Researchers are scrambling to improve the false positive rate. A spokesperson for the Department of Health and Social Care, the government department responsible for the app, says that since the NCSC analysis was published the false positive rate for people between two and four metres apart has been reduced by around 25 per cent. People who the app judges are at a high-risk of transmission but are actually low-risk have been reduced from 4.5 out of ten to three in ten, a DHSC spokesperson says.
They add that notifications from the app are only triggered once someone has been confirmed to have tested positive. “We are very clear, everyone who is contacted will have been in close contact with someone who has a confirmed case of coronavirus,” the spokesperson explains.
Key to the operation of the NHS Covid-19 app is a risk-scoring algorithm that combines Bluetooth distance and time data with when the person who tested positive developed symptoms. The DHSC and NHS can change the levels of risk that trigger notifications as more scientific advice becomes available. Briers at the Turing Institute and the NCSC are working to further refine the algorithm and detection methods used.
“The only way that you could minimise or decrease false positives is to decrease the sensitivity,” says Gary Hatke, an engineer at MIT and part of the PACT team working on contact tracing apps and the underlying technology. “Or you’d have to get Apple and Google to change the way the API is working.” Google says it has worked to make Android battery impact as low as possible and, along with Apple, is continually improving the notification system.
Other Bluetooth devices could tackle distance measurement better than phones. Singapore, which was first to develop a contact tracing app for Covid-19, is now trialling a wearable device. “It is possible that wearable devices could, in general, perform better than smartphones in helping to estimate likely exposure events,” says Ken Kolderup, the chief marketing office at Bluetooth SIG, the group that develops the standard. “In many cases, wearables such as wristbands are worn on the body in locations that will result in less interference, and thereby lead to more accurate estimations of the true distance between people.”
But, for the time being, Bluetooth contact tracing is will be done by millions of phones, not a smattering of wearables. Hatke says that the MIT team has shown that Bluetooth reliability can be improved on devices. He says apps can make more frequent RSSI measurements to help determine how far away other devices are, although this could require more battery power to be effective.
The other way, Hatke says, is “to do some self awareness on the phone. Every time I take a measurement, can I tell whether or not I’m in a pocket or not”. This could be through proximity sensors that can tell whether a phone’s surface is covered or near a body, or light sensors. “You could encode that information in the signal that is being transmitted,” Hatke says.
But Hatke and his colleague Marc Zissman still question the exact purpose of development for contact tracing apps. And this makes them harder to optimise. Are they meant to help find people who are unknown to those who have been infected (for instance, people on a train) or to help notify people to self-isolate faster than human contact tracing efforts can contact them?
Seven months into the pandemic, there’s still no obvious answer. Distance and time are only two indicators of transmission risk.
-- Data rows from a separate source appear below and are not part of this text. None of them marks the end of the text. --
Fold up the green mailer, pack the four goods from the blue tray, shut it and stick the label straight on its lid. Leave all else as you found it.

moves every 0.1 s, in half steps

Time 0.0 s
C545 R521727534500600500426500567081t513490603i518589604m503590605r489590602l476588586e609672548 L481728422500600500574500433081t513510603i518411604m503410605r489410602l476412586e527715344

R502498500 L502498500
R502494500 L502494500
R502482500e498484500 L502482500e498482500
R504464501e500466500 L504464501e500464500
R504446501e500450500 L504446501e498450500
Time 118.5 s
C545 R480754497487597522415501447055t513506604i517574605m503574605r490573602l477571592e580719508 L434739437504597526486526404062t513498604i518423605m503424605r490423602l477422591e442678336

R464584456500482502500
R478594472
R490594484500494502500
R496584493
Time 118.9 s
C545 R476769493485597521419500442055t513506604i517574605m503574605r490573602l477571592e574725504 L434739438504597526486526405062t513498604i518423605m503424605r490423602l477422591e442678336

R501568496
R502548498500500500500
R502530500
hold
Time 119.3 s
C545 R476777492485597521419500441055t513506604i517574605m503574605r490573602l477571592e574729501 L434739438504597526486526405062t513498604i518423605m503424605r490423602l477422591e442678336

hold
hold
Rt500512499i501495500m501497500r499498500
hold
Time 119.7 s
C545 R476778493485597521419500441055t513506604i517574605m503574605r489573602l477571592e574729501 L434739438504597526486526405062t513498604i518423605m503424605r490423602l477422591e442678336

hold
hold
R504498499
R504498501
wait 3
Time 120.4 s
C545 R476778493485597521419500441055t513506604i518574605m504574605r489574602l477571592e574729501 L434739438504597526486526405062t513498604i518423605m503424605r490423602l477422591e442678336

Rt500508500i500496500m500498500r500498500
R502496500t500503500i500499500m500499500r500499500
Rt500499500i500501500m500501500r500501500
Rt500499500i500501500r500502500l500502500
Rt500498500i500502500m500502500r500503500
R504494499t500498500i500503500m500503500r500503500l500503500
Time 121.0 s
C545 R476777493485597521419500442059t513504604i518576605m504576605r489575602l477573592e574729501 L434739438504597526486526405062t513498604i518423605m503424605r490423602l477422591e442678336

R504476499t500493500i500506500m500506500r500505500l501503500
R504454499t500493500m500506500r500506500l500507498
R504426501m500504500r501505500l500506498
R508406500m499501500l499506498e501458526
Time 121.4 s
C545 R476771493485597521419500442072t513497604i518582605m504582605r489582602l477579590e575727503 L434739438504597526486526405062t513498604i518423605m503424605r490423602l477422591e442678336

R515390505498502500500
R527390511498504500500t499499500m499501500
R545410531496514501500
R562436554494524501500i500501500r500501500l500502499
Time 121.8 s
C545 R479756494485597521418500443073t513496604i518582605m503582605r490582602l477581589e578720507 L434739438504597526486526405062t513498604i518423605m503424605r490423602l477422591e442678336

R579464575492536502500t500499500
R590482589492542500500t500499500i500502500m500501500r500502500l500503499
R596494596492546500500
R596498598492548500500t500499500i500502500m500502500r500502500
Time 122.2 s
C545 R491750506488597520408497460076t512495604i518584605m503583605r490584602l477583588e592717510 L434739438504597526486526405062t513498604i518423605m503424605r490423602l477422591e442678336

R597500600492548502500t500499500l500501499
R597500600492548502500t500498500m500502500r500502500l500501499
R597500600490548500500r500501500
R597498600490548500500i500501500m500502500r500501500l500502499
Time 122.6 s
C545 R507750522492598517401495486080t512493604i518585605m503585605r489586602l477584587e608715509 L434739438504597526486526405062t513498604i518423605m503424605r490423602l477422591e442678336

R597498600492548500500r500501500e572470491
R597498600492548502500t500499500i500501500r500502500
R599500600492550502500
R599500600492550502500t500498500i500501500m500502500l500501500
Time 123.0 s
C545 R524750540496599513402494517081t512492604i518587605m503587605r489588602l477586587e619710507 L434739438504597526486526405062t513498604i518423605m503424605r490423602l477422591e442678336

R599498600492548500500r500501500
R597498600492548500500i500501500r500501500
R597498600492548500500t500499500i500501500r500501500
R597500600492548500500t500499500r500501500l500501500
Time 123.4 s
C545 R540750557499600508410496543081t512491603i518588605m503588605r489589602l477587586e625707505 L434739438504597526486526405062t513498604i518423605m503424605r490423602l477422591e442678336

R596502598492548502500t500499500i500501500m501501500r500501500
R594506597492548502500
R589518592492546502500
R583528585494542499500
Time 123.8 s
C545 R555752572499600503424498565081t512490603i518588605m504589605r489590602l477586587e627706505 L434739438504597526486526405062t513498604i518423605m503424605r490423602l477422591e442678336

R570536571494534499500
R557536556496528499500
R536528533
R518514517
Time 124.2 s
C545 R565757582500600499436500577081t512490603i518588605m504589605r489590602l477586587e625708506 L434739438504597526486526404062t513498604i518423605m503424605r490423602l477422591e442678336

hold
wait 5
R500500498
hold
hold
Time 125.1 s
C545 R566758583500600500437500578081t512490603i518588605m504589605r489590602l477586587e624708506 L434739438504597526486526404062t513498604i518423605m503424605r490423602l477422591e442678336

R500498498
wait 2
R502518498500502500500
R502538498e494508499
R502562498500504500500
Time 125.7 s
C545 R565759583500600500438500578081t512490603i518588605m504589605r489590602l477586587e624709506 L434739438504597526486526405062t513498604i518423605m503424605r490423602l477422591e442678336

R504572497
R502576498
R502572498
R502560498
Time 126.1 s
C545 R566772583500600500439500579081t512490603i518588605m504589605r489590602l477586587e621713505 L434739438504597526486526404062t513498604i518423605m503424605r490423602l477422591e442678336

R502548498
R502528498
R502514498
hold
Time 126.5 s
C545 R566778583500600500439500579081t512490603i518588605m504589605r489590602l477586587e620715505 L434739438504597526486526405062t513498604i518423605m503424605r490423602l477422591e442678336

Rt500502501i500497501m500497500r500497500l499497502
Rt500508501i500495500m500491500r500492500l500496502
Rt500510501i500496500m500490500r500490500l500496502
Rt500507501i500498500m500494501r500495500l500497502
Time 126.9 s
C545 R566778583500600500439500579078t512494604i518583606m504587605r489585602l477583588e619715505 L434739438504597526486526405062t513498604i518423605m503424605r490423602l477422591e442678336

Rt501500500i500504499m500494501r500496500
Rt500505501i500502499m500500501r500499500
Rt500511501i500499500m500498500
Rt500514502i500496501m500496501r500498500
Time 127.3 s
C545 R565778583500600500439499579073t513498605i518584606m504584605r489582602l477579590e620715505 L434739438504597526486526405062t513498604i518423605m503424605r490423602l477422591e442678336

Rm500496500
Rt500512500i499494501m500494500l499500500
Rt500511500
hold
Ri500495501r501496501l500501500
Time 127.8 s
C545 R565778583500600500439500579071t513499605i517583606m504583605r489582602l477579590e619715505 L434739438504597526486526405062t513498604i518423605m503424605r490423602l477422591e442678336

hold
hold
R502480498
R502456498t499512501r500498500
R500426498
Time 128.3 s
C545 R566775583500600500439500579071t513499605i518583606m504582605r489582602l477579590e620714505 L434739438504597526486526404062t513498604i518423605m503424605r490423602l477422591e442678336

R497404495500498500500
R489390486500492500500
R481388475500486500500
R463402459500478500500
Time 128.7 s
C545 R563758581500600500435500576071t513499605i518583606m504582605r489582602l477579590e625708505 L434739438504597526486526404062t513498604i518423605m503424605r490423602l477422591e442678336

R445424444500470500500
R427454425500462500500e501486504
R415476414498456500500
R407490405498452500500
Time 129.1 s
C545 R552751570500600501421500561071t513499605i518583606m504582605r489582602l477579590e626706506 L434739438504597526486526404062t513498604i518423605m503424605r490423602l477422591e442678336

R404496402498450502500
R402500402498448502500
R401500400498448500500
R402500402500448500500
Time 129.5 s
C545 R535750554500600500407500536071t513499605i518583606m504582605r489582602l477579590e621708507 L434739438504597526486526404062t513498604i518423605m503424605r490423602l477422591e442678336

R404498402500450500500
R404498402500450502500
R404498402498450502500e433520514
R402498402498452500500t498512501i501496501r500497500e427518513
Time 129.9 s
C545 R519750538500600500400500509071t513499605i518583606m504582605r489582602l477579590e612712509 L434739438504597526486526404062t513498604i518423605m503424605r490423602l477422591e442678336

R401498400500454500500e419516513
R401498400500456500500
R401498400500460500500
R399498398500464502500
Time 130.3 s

Airflow, whether people are indoors or outdoors and the volume at which people are speaking are some of the other variables that impact the Covid-19’s ability to spread. But none of these can be measured easily by an app that collects very little data.
“We really need the data from the jurisdictions that are running this,” Zissman says. As a result, there’s little incentive for researchers to work out how contact tracing apps can be most effective. “There is no published data where we can take the country or state and tell you what these values are.”